Database Design suggestion for a Blog farm

I’m building something similar to a Blogfarm and I came across a small hurdle. I used the WordPress Multi-User database as a reference and noticed that a unique table is created for each blog that is being created.

So if the farm is going to have, say, ‘x’ million users (just a weird thought), then the database would ideally have ‘x’ million tables, assuming a user for each blog.

Read More
  1. Is the one used by WordPress MU, a good db design? If yes, how much impact would it have on the database performance with so many ‘x’ million tables?

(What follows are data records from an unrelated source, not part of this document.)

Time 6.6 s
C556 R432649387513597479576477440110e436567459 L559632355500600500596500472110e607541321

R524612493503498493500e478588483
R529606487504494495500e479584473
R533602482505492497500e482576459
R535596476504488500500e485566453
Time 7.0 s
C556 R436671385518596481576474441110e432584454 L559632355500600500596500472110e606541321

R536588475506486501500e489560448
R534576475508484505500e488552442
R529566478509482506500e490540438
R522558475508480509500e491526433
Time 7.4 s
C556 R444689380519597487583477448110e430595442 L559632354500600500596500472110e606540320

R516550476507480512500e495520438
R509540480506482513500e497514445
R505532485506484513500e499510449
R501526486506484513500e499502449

  2. Since I’m just starting to code, I have the liberty to choose any database I like. Currently I’m using PostgreSQL combined with Ruby on Rails. Do you think a NoSQL database (like MongodB) would be of any use in this situation? If not, why/why not? I haven’t seen any blog platform run on a NoSQL db yet.

  3. How do the big guys like Blogger, Tumblr or Squarespace do it?

Any help is much appreciated, Thank You.

References:

http://www.aeonscope.net/2006/12/29/wordpress-migration/

Related posts

Leave a Reply

1 comment

    1. It’s quite likely good enough. My guess is that it has mostly caching issues. If you have thousands of blogs on the same server and each is equally likely to be hit, then caching is going to be a nightmare, and probably most queries will need to hit the hard drive (cold cache hits). However, if most queries hit the same blogs, and hence the same tables, caching will be good enough.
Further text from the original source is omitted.